Users need to have basic Python knowledge (how to run code), and Anaconda or Python (version >= 3.7) has been installed on the computer. If using Anaconda, it is best to create a new environment.
Install the necessary third-party libraries in sequence:
Third-party libraries | Function |
---|---|
pandas | Form processing |
matplotlib | Draw bar chart |
pyyaml | Read configuration file |
jieba | Chinese word segmentation |
tqd | Print progress bar |
pyecharts | Draw word cloud |
One-click installation method:
pip install -r requirements.txt
The installation method is not the focus of this article. Basically, it is pip install
. If you encounter problems, please search for solutions online. I won’t go into details here.
The configuration file is config.yml
, which can be opened with Notepad. Of course, it is better to use a code editor because syntax highlighting is available.
The contents that can be set by yourself include
# 输入数据
# 下面这些文件都放在input_data目录下
# 聊天记录
msg_file : msg.csv
# 微信表情中英文对照表
emoji_file : emoji.txt
# 停用词表,一般是没有实际意义的词,不想让被分析到的词都放在这里
stopword_file : stopwords_hit_modified.txt
# 词语转换表,用于合并意义相近的词,比如把“看到”、“看见”、“看看”都转换为“看”

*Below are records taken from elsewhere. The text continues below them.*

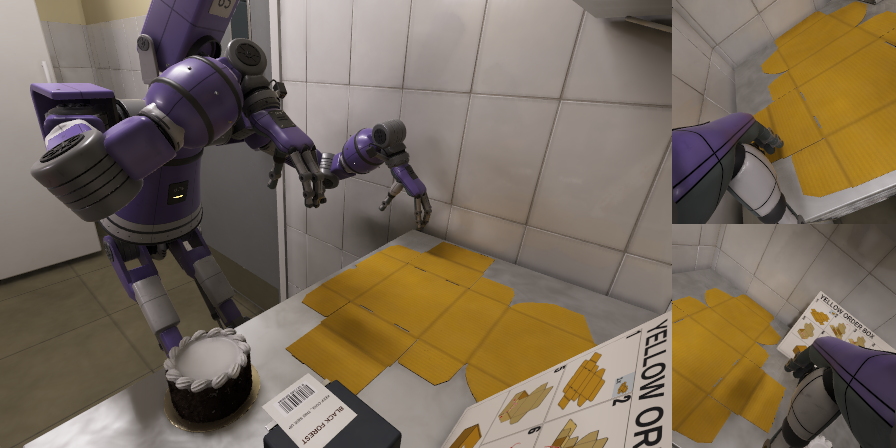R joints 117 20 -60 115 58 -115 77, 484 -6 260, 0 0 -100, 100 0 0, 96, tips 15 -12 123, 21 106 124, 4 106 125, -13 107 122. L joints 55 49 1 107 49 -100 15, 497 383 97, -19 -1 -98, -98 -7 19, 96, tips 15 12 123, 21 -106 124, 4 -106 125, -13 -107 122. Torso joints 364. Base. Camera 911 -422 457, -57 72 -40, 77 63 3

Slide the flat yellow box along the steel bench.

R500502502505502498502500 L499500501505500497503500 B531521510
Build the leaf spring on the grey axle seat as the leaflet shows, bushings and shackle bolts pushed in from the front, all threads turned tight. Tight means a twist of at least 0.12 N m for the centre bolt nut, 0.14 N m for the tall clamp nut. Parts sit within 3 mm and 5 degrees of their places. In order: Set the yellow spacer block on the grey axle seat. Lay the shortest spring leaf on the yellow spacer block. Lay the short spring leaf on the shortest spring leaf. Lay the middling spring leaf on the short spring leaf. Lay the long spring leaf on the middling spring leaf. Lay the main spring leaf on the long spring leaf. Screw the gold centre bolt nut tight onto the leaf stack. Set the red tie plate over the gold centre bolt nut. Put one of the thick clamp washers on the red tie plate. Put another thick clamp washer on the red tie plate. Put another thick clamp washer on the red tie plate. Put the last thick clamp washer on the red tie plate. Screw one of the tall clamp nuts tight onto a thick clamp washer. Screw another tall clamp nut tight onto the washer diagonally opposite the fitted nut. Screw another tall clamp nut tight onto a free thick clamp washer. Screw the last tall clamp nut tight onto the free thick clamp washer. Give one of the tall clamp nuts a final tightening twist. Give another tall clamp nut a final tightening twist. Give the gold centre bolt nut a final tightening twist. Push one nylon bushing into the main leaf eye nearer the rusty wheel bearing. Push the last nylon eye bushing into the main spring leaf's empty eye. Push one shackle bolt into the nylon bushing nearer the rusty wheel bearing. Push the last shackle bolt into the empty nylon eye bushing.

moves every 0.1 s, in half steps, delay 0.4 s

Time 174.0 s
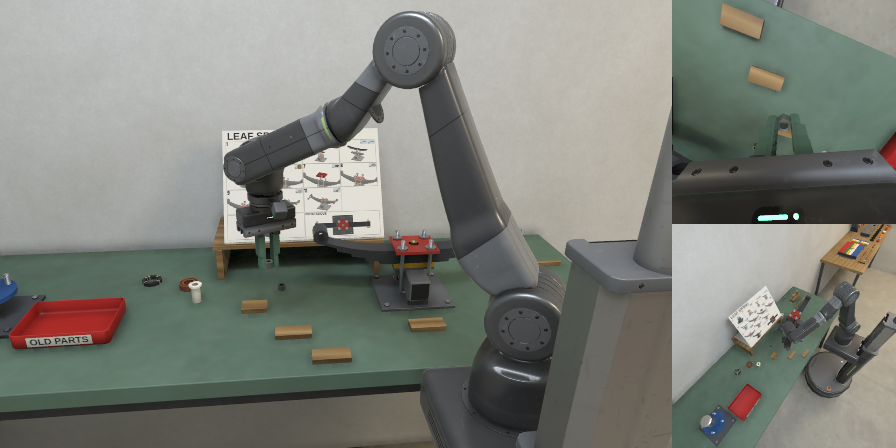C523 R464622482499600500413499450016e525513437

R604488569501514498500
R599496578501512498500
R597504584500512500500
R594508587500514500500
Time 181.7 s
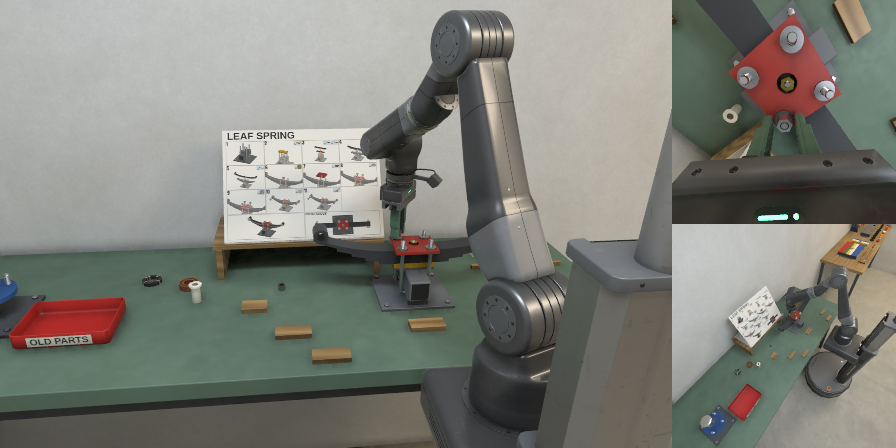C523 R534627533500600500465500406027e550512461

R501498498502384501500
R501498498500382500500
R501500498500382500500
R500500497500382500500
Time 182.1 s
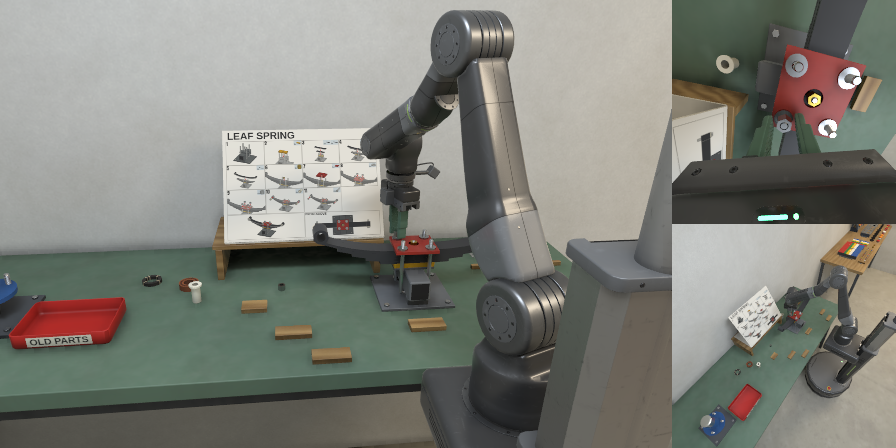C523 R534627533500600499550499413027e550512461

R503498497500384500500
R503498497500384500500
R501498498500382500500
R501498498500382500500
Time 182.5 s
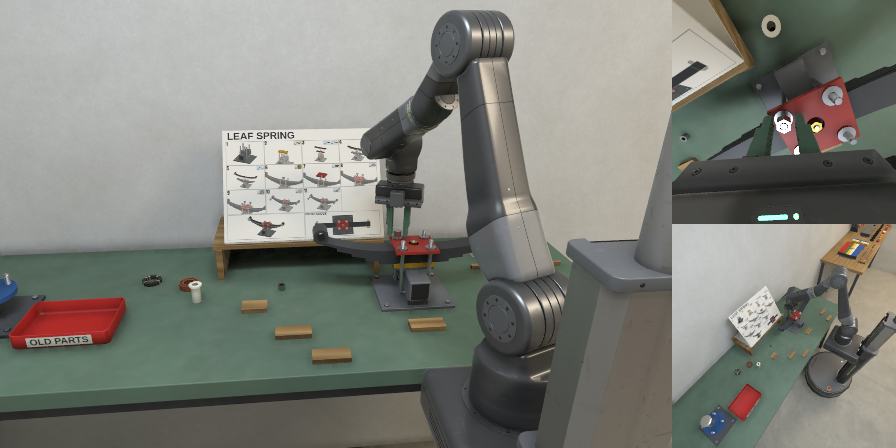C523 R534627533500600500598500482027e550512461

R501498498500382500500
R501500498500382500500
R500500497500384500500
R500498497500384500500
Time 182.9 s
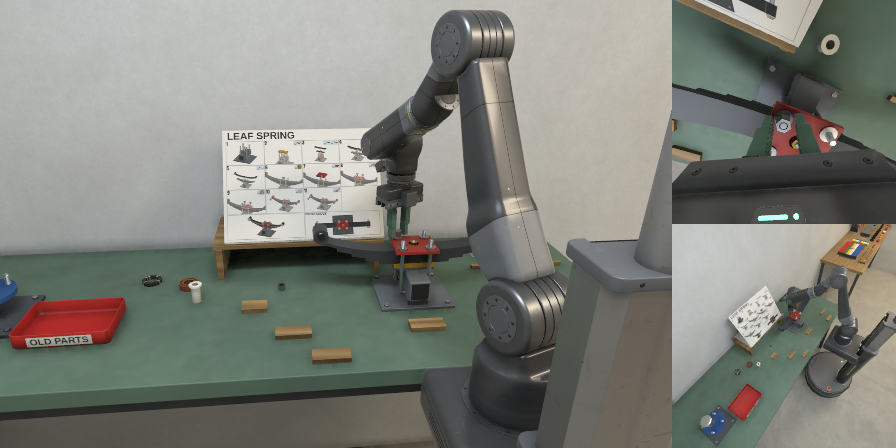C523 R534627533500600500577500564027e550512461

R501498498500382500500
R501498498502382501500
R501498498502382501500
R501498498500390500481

transform_file : transformDict.txt
# 用户自定义词典,用于添加大部分字典没有的、但自己觉得不能分开的词,如i人、e人、腾讯会议
user_dict_file : userDict.txt
# 名字
# name1是自己的名字
name1 : person 1
# name2是对方的名字
name2 : person 2
# name_both是双方共同的名字
name_both : both
# 局部参数
# top_k是绘制前多少个词
# 如果词或表情的出现频次低于word_min_count或emoji_min_count,就不会被分析
# figsize是绘图图窗尺寸,第一个是宽度,第二个是高度
word_specificity :
top_k : 25
word_min_count : 2
figsize :
- 10
- 12
emoji_specificity :
emoji_min_count : 1
top_k : 5
figsize :
- 10
- 12
word_commonality :
top_k : 25
figsize :
- 10
- 12
emoji_commonality :
top_k : 5
figsize :
- 12
- 12
time_analysis :
figsize :
- 12
- 8
You can run main.py
directly in the code editor, or you can run python main.py
in the command line (activate the previously created environment first).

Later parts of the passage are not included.